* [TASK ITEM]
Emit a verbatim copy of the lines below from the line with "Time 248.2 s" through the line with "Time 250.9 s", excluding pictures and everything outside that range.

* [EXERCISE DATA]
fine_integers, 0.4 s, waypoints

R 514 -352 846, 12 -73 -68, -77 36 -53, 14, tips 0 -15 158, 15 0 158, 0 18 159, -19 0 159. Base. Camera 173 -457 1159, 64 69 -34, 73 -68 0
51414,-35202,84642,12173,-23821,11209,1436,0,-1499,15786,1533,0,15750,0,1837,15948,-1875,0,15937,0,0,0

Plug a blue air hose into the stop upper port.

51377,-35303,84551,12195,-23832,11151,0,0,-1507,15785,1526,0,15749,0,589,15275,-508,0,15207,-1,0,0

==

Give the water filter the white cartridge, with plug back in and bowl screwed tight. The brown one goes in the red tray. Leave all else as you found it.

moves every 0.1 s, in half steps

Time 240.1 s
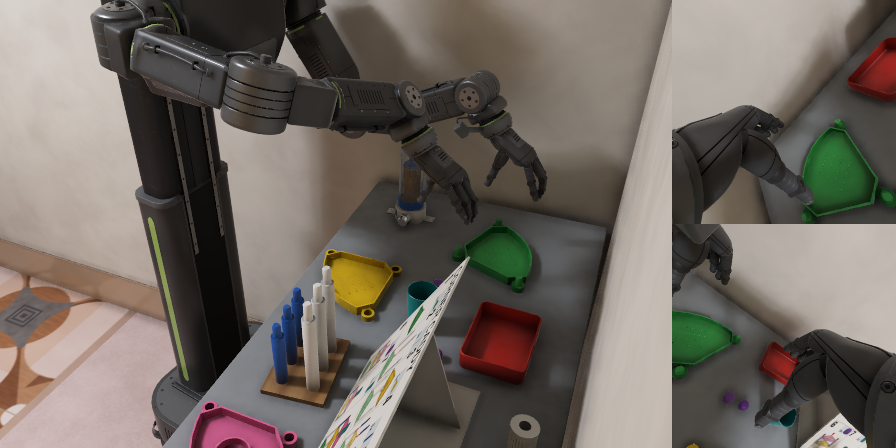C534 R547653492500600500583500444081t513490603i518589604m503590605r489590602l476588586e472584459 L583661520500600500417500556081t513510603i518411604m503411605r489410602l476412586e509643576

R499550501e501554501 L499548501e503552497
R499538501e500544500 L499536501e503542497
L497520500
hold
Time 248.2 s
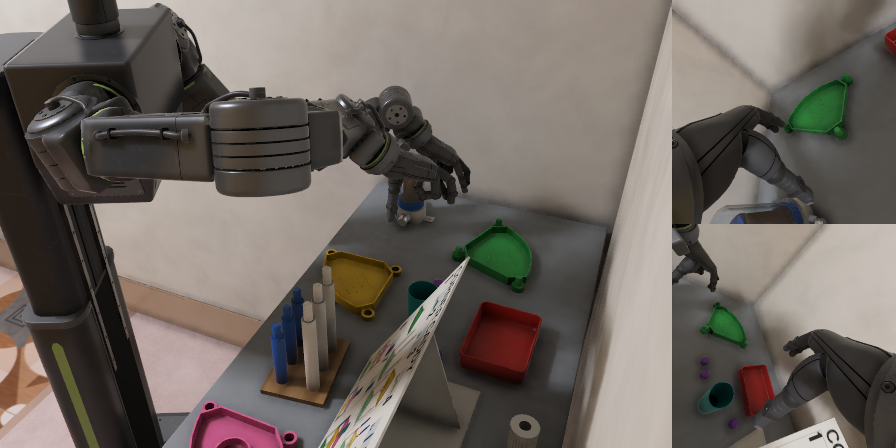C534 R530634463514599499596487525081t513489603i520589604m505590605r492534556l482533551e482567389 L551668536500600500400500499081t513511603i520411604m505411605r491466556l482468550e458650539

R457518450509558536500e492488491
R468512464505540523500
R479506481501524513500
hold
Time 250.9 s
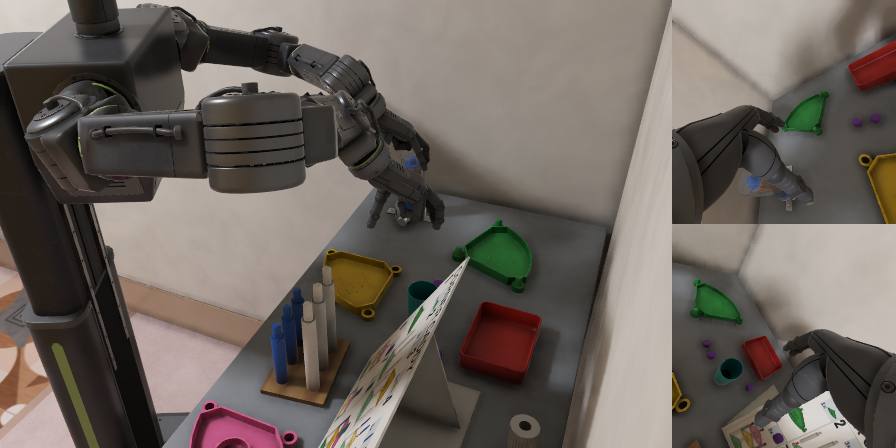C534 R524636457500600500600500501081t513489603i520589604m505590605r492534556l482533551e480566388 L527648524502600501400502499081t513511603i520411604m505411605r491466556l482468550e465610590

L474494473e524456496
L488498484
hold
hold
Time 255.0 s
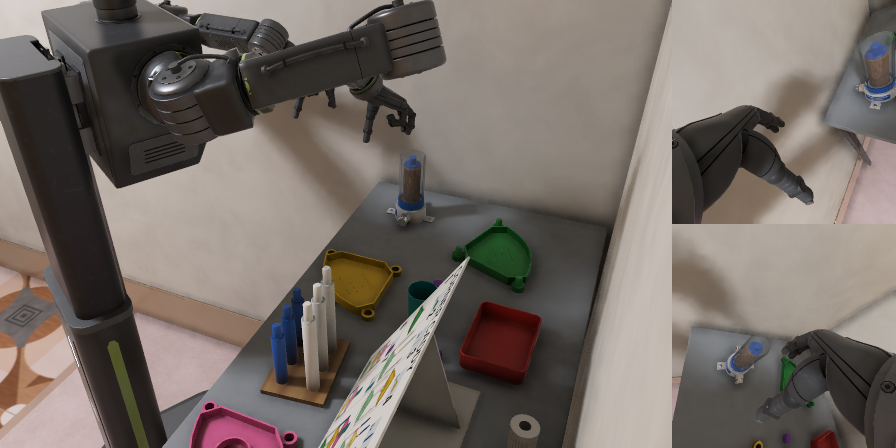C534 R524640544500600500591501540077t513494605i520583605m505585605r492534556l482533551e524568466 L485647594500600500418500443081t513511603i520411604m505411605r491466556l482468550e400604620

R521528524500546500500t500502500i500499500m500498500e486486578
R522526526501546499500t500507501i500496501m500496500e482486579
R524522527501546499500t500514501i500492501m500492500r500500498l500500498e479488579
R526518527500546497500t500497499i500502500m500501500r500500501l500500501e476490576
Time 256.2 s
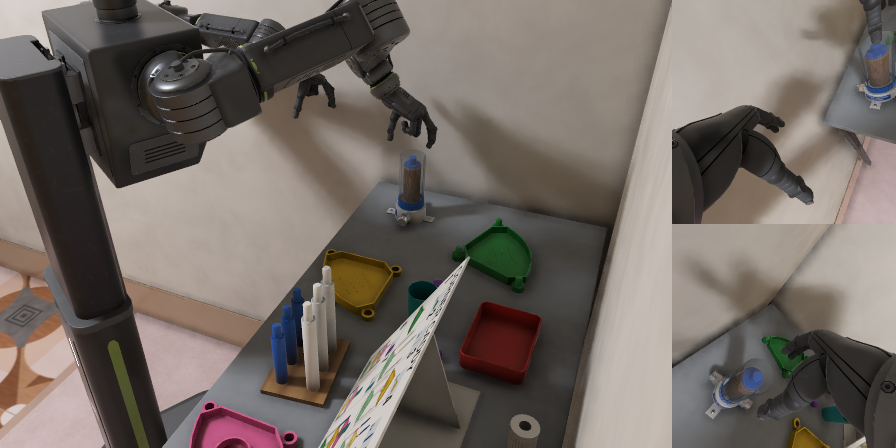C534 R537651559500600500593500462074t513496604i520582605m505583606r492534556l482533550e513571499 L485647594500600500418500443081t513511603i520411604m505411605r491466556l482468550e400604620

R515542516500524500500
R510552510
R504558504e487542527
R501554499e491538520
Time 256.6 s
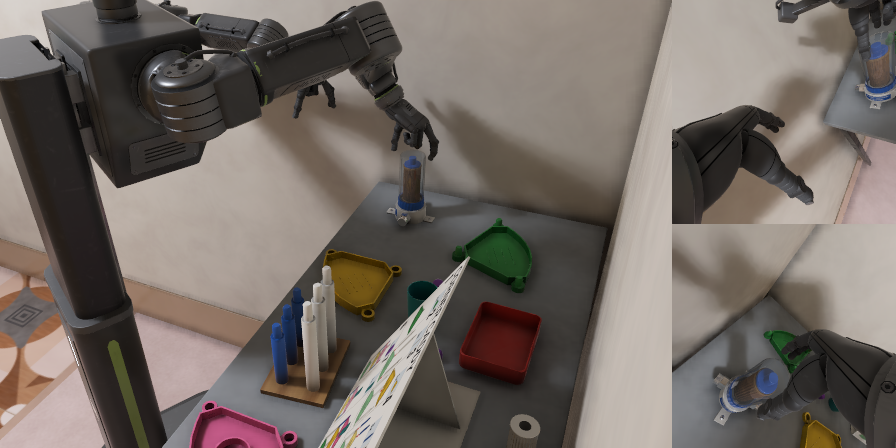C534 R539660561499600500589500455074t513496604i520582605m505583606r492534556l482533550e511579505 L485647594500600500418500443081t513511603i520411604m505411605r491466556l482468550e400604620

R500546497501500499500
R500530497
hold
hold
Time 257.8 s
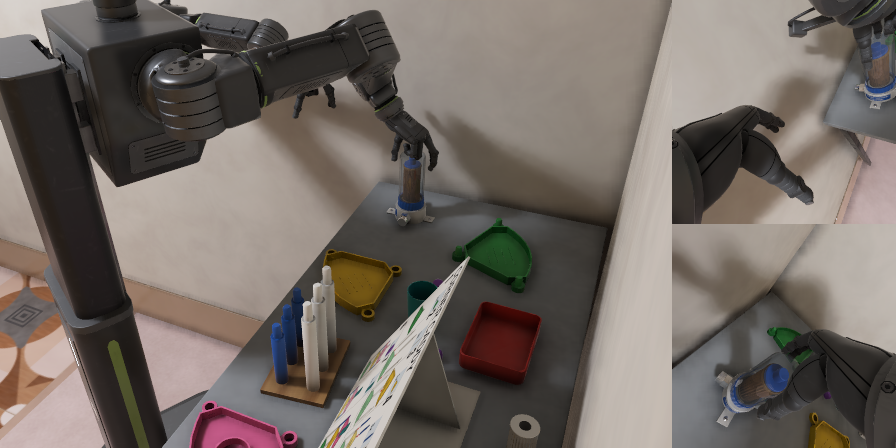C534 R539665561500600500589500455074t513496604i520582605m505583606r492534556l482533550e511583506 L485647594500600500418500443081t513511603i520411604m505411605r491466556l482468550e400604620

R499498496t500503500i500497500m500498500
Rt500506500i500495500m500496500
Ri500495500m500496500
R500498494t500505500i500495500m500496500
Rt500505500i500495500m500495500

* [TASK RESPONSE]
Time 248.2 s
C534 R530634463514599499596487525081t513489603i520589604m505590605r492534556l482533551e482567389 L551668536500600500400500499081t513511603i520411604m505411605r491466556l482468550e458650539

R457518450509558536500e492488491
R468512464505540523500
R479506481501524513500
hold
Time 250.9 s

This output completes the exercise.